Foi a consciência do chão como apoio o que me trouxe de volta daquele segundo onde eu atravessava muito rapidamente a ponte entre terra e céu. A terra soberana me puxou pros seus braços. Exú terá que esperar um tanto mais pra me levar nesse passeio entremundos. O quadril-terra-âncora era peso e presença compacta e estática. Impossível levantar e nenhum desejo por levantar. Eu era chão. E tava tudo bem, tava tudo muito bem. O meu lugar era ali, daquele jeito.
Eu continuava dançando, agora sentada, de braços pro alto, louvando aquele agora, com respeito pelo momento, que era solene, grandioso. O mundo dançava ao meu redor e não havia medo algum. Eu me sentia protegida pela minha tribo.
Do chão-casa eu olhava pra cima e via as mulheres-amigas girando e dançando em volta de mim-chão. Mais acima de todas nós, a Lua, emoldurada pela cúpula aberta daquele imenso templo-estádio. Ao redor de todos, o Espaço, ocupado pelo guru-Gil, que nos inebriava com sua música e o seu/nosso Tempo Rei. Um ritual. O Tempo, o tempo de dar tempo pra ouvir o chão. O chão que me queria muito muito muito. Fui sua por quase uma hora. E me lembrei daquele segundo em que eu subia rápido demais e o chão me puxou, me quis aqui com vontade. Senti o seu amor por mim. O chão quer me ensinar tanto, quer me cuidar tanto…

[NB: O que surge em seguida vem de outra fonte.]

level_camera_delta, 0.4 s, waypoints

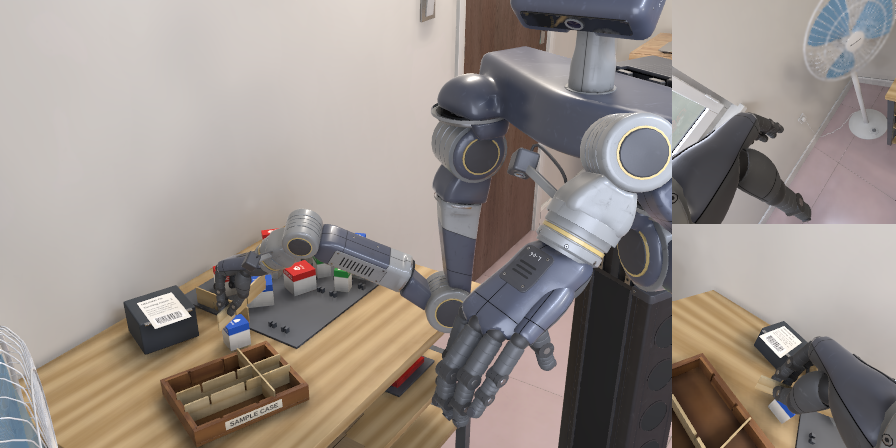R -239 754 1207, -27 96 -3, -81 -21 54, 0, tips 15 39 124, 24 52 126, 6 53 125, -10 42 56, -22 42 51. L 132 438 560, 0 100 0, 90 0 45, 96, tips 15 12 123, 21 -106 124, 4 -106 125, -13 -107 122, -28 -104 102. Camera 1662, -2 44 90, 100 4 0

Fui cuidada. Pelas mulheres lindas loucas amorosas extasiadas bacantes de Dioniso-Gil, fêmeas humanas que representavam ali toda a humanidade. Ainda que a própria humanidade também estivesse ali, com cuidados de hospital que agradeci mas dispensei. Eles não faziam ideia das tantas medicinas que eu recebia do chão. Meu corpo apoiado e seguro se nutria de chão desde as vísceras até os ossos. E eu recebia, recebia, recebia, cuidada e nutrida pela minha tribo.
Ali, diante de testemunhas, o mundo-chão-casa-Terra-Gaia me recebeu e me refez. Sentada no meio da ciranda de mulheres, eu recebia e aceitava. Aceitava a cura funda da dor e do terror absolutamente solitários, de ser mãe da loucura, de encarar e amar a loucura, uma experiência extrema que fez casa nos meus ossos, e antes, nos ossos de minha avó. Sem saber, as mulheres-amigas dançavam em volta de ossos exaustos e aterrorizados que eram refeitos ali com novas substâncias. A terra-mãe engoliu e levou pra longe tudo de denso que Saturno, o Deus do Tempo cronológico , guardara nos meus ossos. Eu me curvei diante dele, humilde, húmus, humana, terra, pedindo a sua benção. Ele me abençoou, me banhou de chão e me liberou: “É findo o Tempo da dor filha”.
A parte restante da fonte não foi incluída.